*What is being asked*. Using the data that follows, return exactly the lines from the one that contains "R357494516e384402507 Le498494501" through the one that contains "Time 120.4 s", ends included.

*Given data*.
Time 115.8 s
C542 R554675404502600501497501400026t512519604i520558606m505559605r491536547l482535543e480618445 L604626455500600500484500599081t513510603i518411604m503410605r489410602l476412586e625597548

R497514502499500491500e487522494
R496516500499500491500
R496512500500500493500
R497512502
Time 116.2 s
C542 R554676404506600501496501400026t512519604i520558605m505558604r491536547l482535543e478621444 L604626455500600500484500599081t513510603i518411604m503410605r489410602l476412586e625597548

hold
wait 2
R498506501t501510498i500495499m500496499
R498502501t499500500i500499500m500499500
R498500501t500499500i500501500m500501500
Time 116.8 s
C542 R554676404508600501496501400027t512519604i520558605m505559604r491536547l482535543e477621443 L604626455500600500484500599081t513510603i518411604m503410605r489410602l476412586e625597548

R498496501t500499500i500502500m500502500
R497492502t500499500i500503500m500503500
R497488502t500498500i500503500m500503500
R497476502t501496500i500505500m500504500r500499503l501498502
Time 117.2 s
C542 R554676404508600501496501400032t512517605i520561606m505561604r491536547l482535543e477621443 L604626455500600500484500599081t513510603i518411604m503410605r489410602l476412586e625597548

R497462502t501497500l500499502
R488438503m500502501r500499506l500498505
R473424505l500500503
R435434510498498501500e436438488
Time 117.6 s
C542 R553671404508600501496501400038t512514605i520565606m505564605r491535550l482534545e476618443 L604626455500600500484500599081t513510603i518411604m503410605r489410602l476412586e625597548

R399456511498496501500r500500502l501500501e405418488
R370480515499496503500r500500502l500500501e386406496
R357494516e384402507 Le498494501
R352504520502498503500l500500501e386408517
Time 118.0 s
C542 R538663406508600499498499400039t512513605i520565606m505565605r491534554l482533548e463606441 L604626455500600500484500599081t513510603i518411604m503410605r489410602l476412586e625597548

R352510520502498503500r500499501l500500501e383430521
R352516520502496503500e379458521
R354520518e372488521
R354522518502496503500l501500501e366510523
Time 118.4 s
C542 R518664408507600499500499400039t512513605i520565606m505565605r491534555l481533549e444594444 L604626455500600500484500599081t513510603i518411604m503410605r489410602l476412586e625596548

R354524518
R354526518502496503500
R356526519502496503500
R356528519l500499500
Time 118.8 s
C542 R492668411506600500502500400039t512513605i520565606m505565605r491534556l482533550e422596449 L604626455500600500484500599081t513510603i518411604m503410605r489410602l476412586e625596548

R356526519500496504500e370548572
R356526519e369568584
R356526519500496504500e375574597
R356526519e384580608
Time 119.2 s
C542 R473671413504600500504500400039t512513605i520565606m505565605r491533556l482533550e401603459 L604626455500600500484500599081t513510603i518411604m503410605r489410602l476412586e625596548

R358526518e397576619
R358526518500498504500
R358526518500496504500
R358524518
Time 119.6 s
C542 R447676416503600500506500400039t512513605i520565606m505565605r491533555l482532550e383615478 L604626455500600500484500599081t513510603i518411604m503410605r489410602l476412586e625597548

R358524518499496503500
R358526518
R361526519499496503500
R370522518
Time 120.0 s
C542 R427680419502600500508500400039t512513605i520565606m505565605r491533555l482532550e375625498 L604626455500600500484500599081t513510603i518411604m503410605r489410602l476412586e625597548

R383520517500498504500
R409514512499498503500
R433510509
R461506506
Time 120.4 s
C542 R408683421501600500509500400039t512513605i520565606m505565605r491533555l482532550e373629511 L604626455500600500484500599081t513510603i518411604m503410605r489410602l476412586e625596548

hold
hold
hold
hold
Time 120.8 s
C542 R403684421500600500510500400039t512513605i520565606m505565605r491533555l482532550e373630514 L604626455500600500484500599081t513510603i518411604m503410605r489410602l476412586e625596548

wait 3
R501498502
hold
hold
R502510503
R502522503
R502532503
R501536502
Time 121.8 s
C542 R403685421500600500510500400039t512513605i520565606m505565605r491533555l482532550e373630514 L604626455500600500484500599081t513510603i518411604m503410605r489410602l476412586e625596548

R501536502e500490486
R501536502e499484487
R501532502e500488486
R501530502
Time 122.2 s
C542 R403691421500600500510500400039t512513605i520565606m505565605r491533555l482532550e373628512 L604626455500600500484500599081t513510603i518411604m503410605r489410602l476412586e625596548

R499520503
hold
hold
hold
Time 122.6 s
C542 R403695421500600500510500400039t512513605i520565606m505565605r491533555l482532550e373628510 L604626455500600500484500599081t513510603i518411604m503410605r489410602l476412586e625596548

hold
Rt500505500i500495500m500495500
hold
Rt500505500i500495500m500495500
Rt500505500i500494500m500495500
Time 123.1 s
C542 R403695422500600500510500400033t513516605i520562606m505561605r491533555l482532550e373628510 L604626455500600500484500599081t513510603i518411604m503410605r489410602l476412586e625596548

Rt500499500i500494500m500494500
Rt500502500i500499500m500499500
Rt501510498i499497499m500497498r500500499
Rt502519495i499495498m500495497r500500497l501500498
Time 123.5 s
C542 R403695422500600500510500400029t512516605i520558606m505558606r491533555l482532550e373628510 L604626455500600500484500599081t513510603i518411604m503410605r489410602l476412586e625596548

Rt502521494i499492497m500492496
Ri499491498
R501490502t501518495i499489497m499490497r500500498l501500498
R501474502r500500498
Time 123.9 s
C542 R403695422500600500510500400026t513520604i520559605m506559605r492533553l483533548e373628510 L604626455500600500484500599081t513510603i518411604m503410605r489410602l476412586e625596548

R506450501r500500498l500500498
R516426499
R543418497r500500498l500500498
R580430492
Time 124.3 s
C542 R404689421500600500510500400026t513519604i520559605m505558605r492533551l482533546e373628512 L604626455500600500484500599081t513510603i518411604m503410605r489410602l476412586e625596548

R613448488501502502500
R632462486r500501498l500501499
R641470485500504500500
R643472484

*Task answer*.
R357494516e384402507 Le498494501
R352504520502498503500l500500501e386408517
Time 118.0 s
C542 R538663406508600499498499400039t512513605i520565606m505565605r491534554l482533548e463606441 L604626455500600500484500599081t513510603i518411604m503410605r489410602l476412586e625597548

R352510520502498503500r500499501l500500501e383430521
R352516520502496503500e379458521
R354520518e372488521
R354522518502496503500l501500501e366510523
Time 118.4 s
C542 R518664408507600499500499400039t512513605i520565606m505565605r491534555l481533549e444594444 L604626455500600500484500599081t513510603i518411604m503410605r489410602l476412586e625596548

R354524518
R354526518502496503500
R356526519502496503500
R356528519l500499500
Time 118.8 s
C542 R492668411506600500502500400039t512513605i520565606m505565605r491534556l482533550e422596449 L604626455500600500484500599081t513510603i518411604m503410605r489410602l476412586e625596548

R356526519500496504500e370548572
R356526519e369568584
R356526519500496504500e375574597
R356526519e384580608
Time 119.2 s
C542 R473671413504600500504500400039t512513605i520565606m505565605r491533556l482533550e401603459 L604626455500600500484500599081t513510603i518411604m503410605r489410602l476412586e625596548

R358526518e397576619
R358526518500498504500
R358526518500496504500
R358524518
Time 119.6 s
C542 R447676416503600500506500400039t512513605i520565606m505565605r491533555l482532550e383615478 L604626455500600500484500599081t513510603i518411604m503410605r489410602l476412586e625597548

R358524518499496503500
R358526518
R361526519499496503500
R370522518
Time 120.0 s
C542 R427680419502600500508500400039t512513605i520565606m505565605r491533555l482532550e375625498 L604626455500600500484500599081t513510603i518411604m503410605r489410602l476412586e625597548

R383520517500498504500
R409514512499498503500
R433510509
R461506506
Time 120.4 s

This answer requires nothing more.